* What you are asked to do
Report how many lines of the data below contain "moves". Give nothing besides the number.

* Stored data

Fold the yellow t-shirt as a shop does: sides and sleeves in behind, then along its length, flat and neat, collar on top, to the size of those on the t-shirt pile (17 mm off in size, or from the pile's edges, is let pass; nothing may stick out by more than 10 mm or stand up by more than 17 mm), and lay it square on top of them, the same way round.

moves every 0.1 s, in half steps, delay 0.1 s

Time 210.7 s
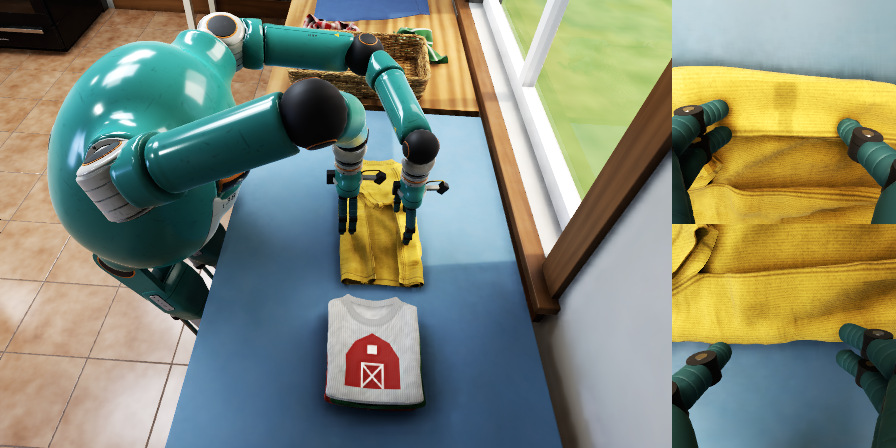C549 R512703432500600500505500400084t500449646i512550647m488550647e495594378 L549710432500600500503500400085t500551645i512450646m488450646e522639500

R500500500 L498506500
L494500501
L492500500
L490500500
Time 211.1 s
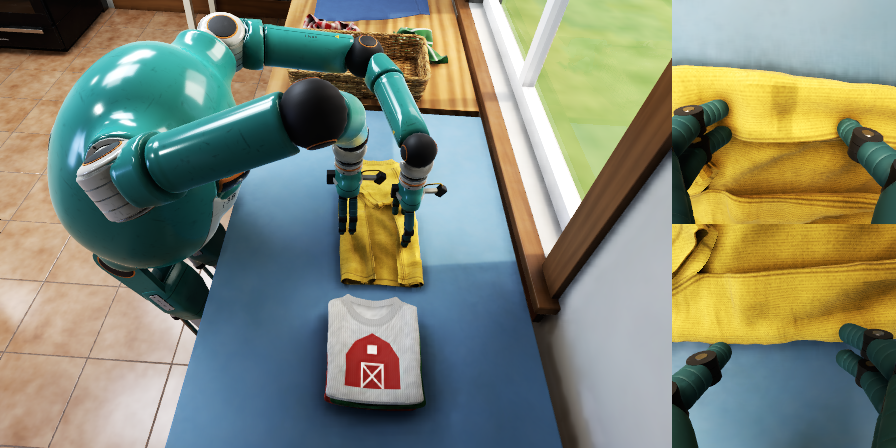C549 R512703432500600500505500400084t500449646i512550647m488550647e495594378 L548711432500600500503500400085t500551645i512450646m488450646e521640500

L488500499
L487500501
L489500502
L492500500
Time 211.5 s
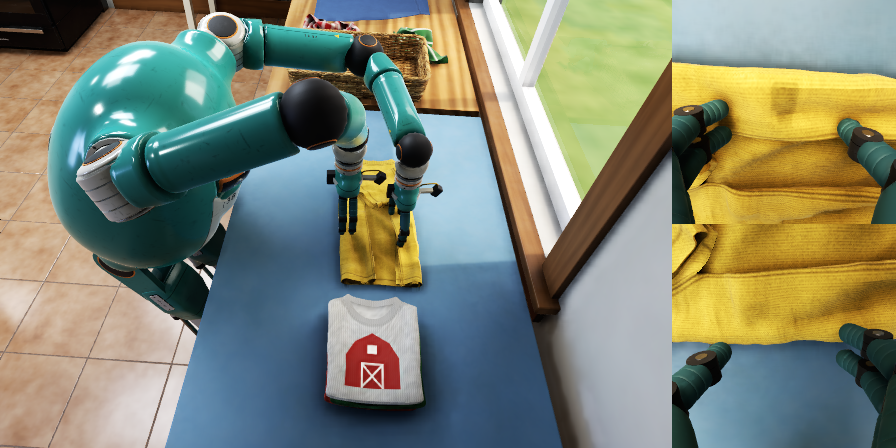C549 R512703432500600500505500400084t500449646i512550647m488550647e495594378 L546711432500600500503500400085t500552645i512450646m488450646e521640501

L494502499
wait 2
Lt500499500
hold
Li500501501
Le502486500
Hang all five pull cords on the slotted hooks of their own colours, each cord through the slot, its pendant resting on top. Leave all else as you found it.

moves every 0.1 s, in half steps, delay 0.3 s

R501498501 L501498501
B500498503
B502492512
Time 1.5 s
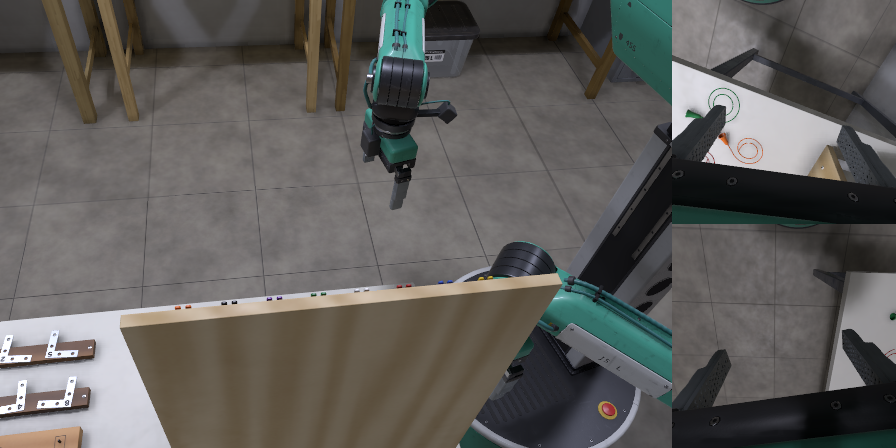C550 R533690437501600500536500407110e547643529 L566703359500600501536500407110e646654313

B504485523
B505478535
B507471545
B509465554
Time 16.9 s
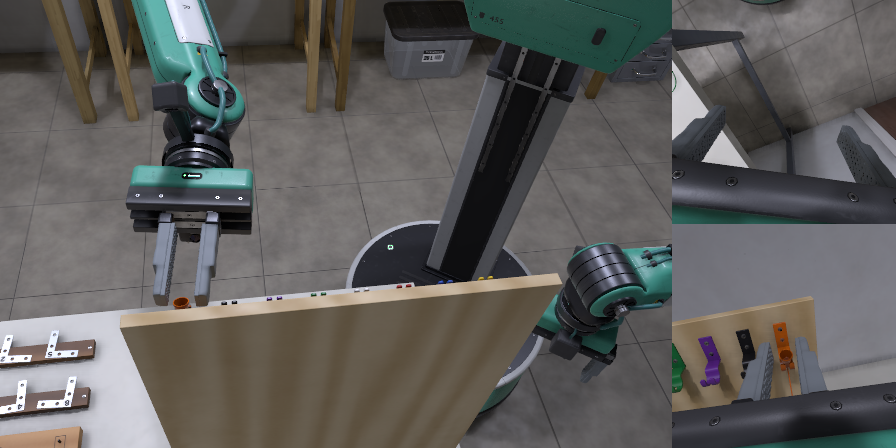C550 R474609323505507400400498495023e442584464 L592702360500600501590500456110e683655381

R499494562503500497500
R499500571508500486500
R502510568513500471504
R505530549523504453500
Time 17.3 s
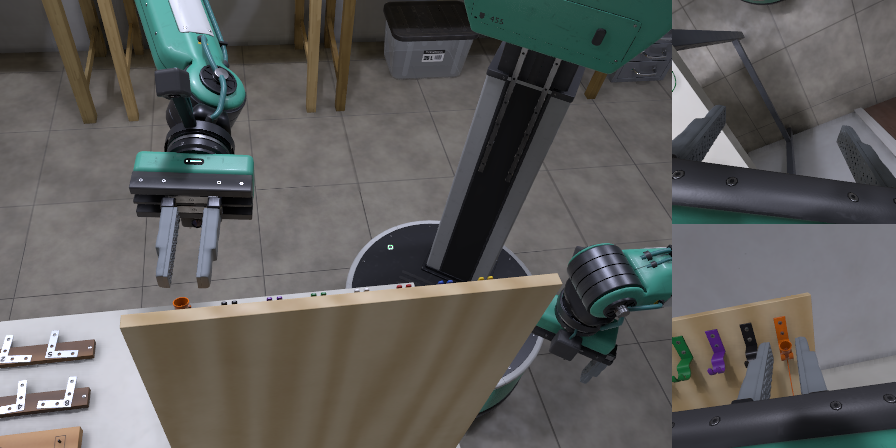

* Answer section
2